Grant habitually wears an expression as if he had determined to drive his head through a brick wall and was about to do it. His words would be prophetic in one the most important battles in the civil war, the Siege of Vicksburg. Confederate President Jefferson Davis said "Vicksburg is the nail head that holds the South's two halves together." President Abraham Lincoln knew that the Confederacy had a strategic point in the city of Vicksburg, Mississippi and ordered Union Maj. Gen. Ulysses S. Grant and his Army of the Tennessee to led the Vicksburg campaign. After Grants Army crossed the Mississippi River the battles of Port Gibson and Raymond allowed him to capture Jackson, the capital of the state of Mississippi in the middle of May of 1863 and put the C.S.A leaders in a defensive position at Champion Hill and Big Black River Bridge, but the attempts to stop the Union Army were unsuccessful. With 45,000 Union soldiers against 31,000 Confederate troops led by Confederate Gen. John C. Pemberton, Gen.
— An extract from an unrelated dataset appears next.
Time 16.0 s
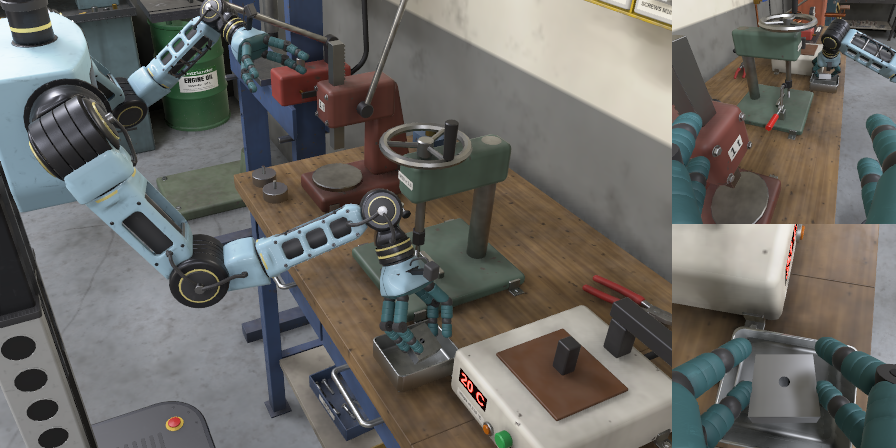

Grant wanted to overwhelm the Confederates before they could fully organize. With this situation C.S.A. President Jefferson Davis ask Gen. Robert E. Lee to call of Gen. James Longstreet and his corps to arrive in Vicksburg. Gen. Lee had a different plan; he would move his army north and invade the Union. Forcing President Lincoln to order Grant to abandon his Vicksburg campaign and head northeast to help protect Washington. With the decision of Gen. Lee to invade the north, the other major battle of the Civil War would be fought on 1-3 of July 1863 in Gettysburg PA. On the first day, On 1 July, the Confederate units began to concentrate on a junction of several roads at Gettysburg, Union Cavalry scouts and artillery batteries deployed to confront the C.S.A advance. On second day of battle, 65,000 Confederate soldiers were faces to face with 85,000 federal troops in the

battlefield; most of both armies had been ready for the battle. The Union line was laid out in a defensive formation similar to a fishhook. In the late afternoon of July 2, Lee launched a heavy assault on the Union left flank, this move was unusual because the war was fought mainly during the day, the fighting raged at Little Round Top, the Wheatfield, Devil's Den, and the Peach Orchard. On the Union right, leadership deployed full-scale assaults on Culp's Hill and Cemetery Hill. All across the battlefield, despite significant losses, the Union defenders held their lines. On the third day of battle, July 3, fighting resumed on Culp's Hill, and cavalry battles raged to the east and south, but the main event was a dramatic infantry assault by 12,500 Confederates against the center of the Union line on Cemetery Ridge, known as Pickett's Charge. The charge was repulsed by Union rifle and artillery fire, at great losses to the Confederate army. Lee led his army on a torturous retreat back to Virginia. In the Aftermath of the bloody battle the two armies suffered between 46,000 and 51,000 casualties and ended with Gen. Robert E. Lee's defeat and would be a blow to the Confederacy, one blow that they would not recover. The Siege of Vicksburg and the battle of Gettysburg were two key Union victories that would become a turning point of the war, with the Union control of the Mississippi, the Confederacy lost major military and naval operations on west of the Mississippi River and kept control during the rest of the war, and with the victory of Union Maj. Gen. George G. Meade in Gettysburg the invasion of the north led by Confederate Gen. Robert E. Lee ended.